Winter Watering Decision Matrix
How To Make The Right Choice
Yesterday was a glorious snow day. There was light fluffy snow falling steadily all day. It gathered about three inches on the car, but this morning, winds have reduced what’s on the ground to a rather negligible half inch. That great day of snow is going to amount to almost no actual water getting into the ground. In dry climates like Colorado, the snow evaporates under relentless winds or high sun and after a day of warm sun, it won’t be muddy or wet in the garden…except in little north side niches.
The taunting appearance of moisture is one of the reasons I made my own winter watering decision matrix…so I would have a methodical approach of deciding when to water in winter and not just let visual clues like ”it snowed all day” decide whether watering is necessary.
So here’s my Decision Matrix for Wintering Watering:
Has it been dry without significant precipitation or snow cover for the last two weeks and/or have the temperatures been warmer than usual?
If yes, the next step is to walk outside and ask,
“Is the ground frozen?”
If the soil is frozen, winter watering doesn’t help anything. Any water would just roll off the soil and not do the plants any good. Go back inside.
I usually wait until a couple of days of warmer or sunnier mid-day temps and repeat the “Is the ground frozen?” question in the afternoon.
When the soil is thawed, then the next question is,
Did I plant new plants in 2012? If the answer is yes….then you need to winter water those plants once a month during dry times. This is true for new trees, bushes and perennials. You need a good slow soak right at the root ball.
Now move to other parts of the garden with older plants and ask, “When I put my finger in the soil, is it moist one inch down? You’re checking the soil here….not just the mulch on top of the soil. If it’s still moist, then go back inside and leave the water in the aquifers.
If the soil is dry an inch down, water now to save the lives of your plants and especially your trees which have suffered greatly with drought in most of the country over the last year.
Water slowly so it can seep into the soil. A good rule of thumb is 10 gallons of water per inch of stem caliper. If you have one of those root watering spikes….insert it shallowly…less then six inches….most roots are rather shallow and you don’t want to water under the roots.

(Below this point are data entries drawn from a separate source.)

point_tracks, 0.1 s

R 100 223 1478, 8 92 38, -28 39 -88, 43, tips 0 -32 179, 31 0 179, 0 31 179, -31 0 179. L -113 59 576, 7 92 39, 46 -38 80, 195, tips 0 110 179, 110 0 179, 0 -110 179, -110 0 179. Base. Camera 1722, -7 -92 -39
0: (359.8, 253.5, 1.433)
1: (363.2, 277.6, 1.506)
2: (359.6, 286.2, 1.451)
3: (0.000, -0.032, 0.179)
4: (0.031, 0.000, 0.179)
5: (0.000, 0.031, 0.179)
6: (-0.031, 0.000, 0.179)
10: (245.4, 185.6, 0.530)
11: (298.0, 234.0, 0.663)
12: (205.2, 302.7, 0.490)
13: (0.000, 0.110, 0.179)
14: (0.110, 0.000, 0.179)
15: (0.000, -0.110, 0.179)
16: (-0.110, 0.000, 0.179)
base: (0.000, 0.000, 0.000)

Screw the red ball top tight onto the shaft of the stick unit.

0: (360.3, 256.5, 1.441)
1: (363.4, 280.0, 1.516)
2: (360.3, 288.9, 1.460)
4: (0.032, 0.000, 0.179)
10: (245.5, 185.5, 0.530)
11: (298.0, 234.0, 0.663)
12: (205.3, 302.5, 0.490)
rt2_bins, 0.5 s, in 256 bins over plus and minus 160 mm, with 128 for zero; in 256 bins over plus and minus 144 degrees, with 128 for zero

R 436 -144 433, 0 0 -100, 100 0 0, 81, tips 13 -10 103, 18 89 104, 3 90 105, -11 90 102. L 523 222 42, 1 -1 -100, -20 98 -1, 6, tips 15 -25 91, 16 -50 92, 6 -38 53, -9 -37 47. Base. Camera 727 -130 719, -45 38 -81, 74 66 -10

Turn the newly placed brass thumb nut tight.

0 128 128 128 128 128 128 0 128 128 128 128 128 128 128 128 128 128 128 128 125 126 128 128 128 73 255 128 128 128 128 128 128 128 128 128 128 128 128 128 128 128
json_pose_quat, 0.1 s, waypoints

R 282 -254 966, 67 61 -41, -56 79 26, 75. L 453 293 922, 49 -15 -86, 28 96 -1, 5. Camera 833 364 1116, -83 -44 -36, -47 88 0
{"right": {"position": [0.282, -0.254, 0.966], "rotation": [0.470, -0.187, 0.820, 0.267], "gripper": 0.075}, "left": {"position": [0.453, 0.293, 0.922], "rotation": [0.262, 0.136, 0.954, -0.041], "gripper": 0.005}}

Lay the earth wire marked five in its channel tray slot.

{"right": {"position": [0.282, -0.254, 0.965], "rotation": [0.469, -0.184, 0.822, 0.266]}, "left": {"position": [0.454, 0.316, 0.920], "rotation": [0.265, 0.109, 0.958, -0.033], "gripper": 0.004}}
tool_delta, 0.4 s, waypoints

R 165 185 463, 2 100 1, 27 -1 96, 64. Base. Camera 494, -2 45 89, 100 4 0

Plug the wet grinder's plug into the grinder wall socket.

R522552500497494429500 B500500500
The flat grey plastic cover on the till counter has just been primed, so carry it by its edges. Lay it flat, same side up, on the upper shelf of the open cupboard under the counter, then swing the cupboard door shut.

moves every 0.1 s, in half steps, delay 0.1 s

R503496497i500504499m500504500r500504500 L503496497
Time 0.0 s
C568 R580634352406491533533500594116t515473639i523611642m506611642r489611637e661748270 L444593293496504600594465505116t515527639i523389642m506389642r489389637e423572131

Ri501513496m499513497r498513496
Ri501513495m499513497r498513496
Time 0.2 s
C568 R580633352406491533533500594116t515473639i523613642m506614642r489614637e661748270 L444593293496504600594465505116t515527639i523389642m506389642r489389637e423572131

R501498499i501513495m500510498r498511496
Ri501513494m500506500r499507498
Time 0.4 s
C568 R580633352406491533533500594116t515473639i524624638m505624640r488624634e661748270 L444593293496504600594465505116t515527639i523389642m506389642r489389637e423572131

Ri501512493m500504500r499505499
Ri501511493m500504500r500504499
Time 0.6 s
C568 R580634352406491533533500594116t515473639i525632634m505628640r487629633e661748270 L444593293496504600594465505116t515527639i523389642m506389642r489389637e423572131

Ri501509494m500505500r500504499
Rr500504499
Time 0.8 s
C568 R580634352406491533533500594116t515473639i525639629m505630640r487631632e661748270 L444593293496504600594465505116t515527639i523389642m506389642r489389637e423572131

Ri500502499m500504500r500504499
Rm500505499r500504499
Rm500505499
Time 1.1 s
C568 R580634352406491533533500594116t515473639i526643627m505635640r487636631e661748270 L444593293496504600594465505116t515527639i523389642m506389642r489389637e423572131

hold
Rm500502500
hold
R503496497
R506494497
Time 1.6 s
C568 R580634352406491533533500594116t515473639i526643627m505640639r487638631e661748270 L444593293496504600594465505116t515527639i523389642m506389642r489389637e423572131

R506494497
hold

Here are resources: a winter watering fact sheet, and the US Drought Index. Most of the country is under greater drought now than it was a year ago. In Colorado after the drought in 2002, we lost many of our trees the following years….because the impact of one year of drought stresses trees and plants for years. So this is the time to save your landscape. Don’t water on top of snow or frozen soil….but keep your decision matrix in mind as we finish out this winter.